2. Penerapan kebijakan HET dan subsidi pupuk masih perlu dievaluasi efektifitasnya, karena dinilai tidak efektif. Kondisi yang terjadi di tingkat petani harga pupuk relatif lebih tinggi jika dibandingkan HET pupuk yang berlaku. Tingginya harga pupuk disebabkan oleh distribusi yang tidak merata, penimbunan stok, kemacetan produksi, tingginya biaya distribusi dan bongkar muat sehingga perlu dibentuk badan pengawas sistem distribusi di tingkat produsen, pelaku distribusi, dan pengguna pupuk. Selain itu pupuk bersubsidi

semestinya dijual oleh distributor resmi supaya tidak terjadi salah sasaran penerima subsidi.

3. Petani diharapkan mengusahakan peningkatan kualitas gabah dengan proses pengeringan yang lebih baik dari GKP menjadi GKG. Selain itu, petani sebaiknya menjual gabah di tingkat penggilingan dengan kualitas GKG dibandingkan di tingkat petani dengan kualitas GKP, dikarenakan harga jualnnya jauh lebih tinggi.

4. Lembaga keuangan khususnya perbankan diharapkan mampu menciptakan akses petani terhadap modal dengan bunga kredit yang relatif rendah supaya petani mampu melakukan berbagai inovasi dalam usaha taninya. Bunga kredit sektor pertanian yang masih relatif tinggi akan membuat tingkat kesejahteraan petani menurun, dikarenakan petani terbebani dengan bunga kredit yang harus dibayarkan kepada perbankan, sementara nilai tambah produk pertanian sangat rendah yang ditandai oleh masih rendahnya NTP. Selain itu, kredit yang disalurkan harus diarahkan kepada kredit investasi yang mempunyai manfaat jangka panjang, daripada kredit modal kerja dan kredit konsumsi yang habis jika digunakan dalam satu kali proses produksi.
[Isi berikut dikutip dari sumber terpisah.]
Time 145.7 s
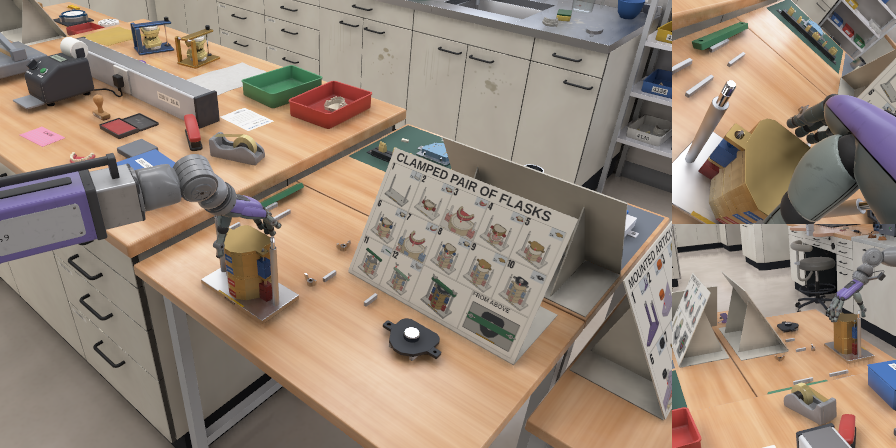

5. Pemerintah selaku pengatur dan pembuat kebijakan struktural harus berupaya menciptakan situasi dan kondisi infrastuktur pendukung sektor pertanian yang baik, dikarenakan infrastuktur pertanian yang baik merupakan salah satu penunjang dalam menjaga dan meningkatkan nilai tukar petani.